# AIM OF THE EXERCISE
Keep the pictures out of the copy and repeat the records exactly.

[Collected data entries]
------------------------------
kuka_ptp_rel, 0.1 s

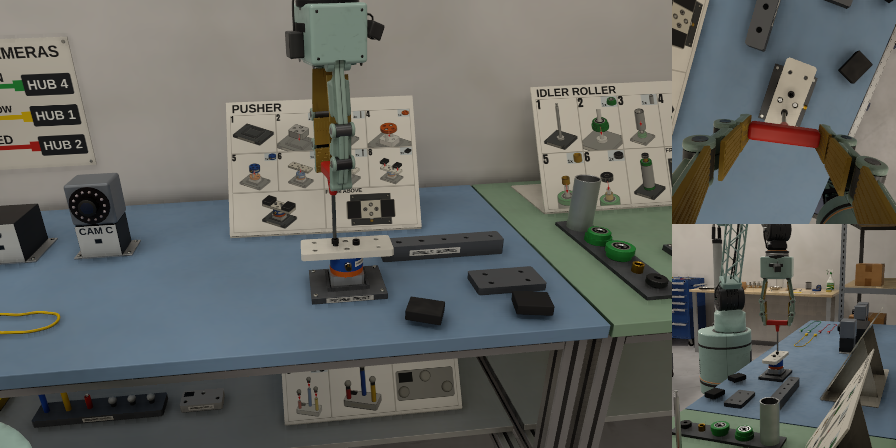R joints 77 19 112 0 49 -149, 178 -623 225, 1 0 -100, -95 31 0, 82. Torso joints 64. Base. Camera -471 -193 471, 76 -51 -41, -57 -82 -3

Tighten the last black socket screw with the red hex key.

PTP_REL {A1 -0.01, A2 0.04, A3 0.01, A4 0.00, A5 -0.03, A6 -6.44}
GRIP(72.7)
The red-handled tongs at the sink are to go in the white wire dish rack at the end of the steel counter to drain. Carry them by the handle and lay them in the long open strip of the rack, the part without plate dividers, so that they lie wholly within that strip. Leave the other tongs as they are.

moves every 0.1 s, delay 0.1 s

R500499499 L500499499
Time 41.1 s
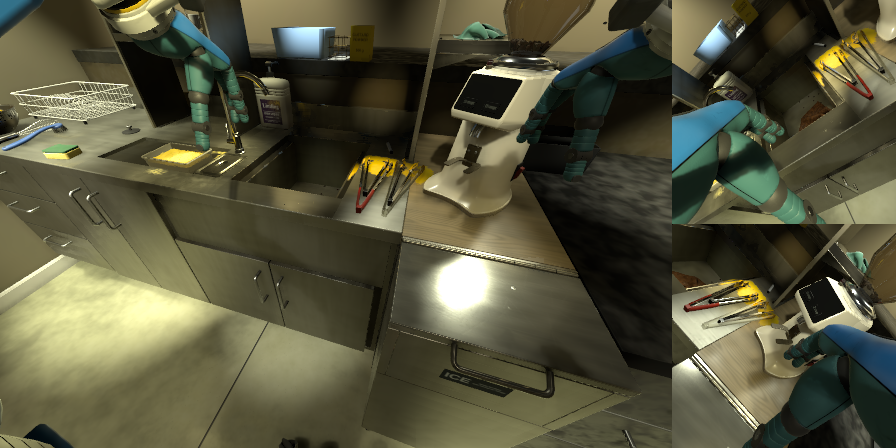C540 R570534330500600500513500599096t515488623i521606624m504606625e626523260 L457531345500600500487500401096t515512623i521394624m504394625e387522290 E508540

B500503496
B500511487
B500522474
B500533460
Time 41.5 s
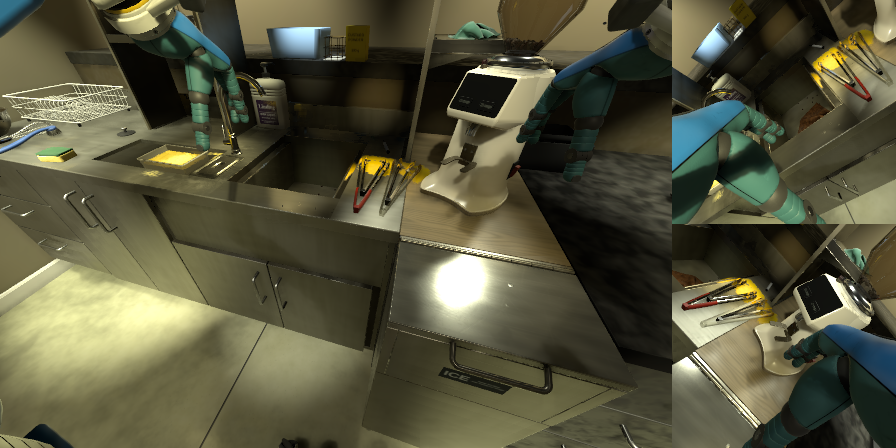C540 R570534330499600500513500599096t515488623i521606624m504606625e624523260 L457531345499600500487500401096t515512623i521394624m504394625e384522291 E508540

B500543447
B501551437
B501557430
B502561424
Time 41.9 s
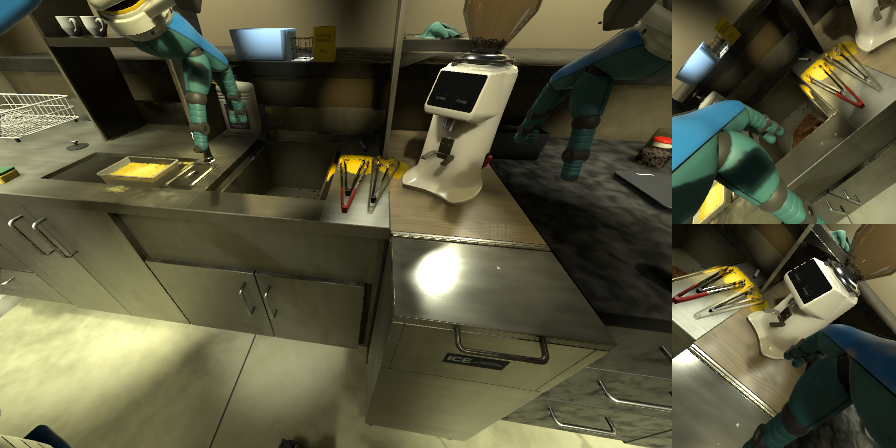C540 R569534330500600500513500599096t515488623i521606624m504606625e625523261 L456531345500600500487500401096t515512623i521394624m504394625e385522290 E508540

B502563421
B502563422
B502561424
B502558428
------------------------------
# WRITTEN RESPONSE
kuka_ptp_rel, 0.1 s

R joints 77 19 112 0 49 -149, 178 -623 225, 1 0 -100, -95 31 0, 82. Torso joints 64. Base. Camera -471 -193 471, 76 -51 -41, -57 -82 -3

Tighten the last black socket screw with the red hex key.

PTP_REL {A1 -0.01, A2 0.04, A3 0.01, A4 0.00, A5 -0.03, A6 -6.44}
GRIP(72.7)
The red-handled tongs at the sink are to go in the white wire dish rack at the end of the steel counter to drain. Carry them by the handle and lay them in the long open strip of the rack, the part without plate dividers, so that they lie wholly within that strip. Leave the other tongs as they are.

moves every 0.1 s, delay 0.1 s

R500499499 L500499499
Time 41.1 s
C540 R570534330500600500513500599096t515488623i521606624m504606625e626523260 L457531345500600500487500401096t515512623i521394624m504394625e387522290 E508540

B500503496
B500511487
B500522474
B500533460
Time 41.5 s
C540 R570534330499600500513500599096t515488623i521606624m504606625e624523260 L457531345499600500487500401096t515512623i521394624m504394625e384522291 E508540

B500543447
B501551437
B501557430
B502561424
Time 41.9 s
C540 R569534330500600500513500599096t515488623i521606624m504606625e625523261 L456531345500600500487500401096t515512623i521394624m504394625e385522290 E508540

B502563421
B502563422
B502561424
B502558428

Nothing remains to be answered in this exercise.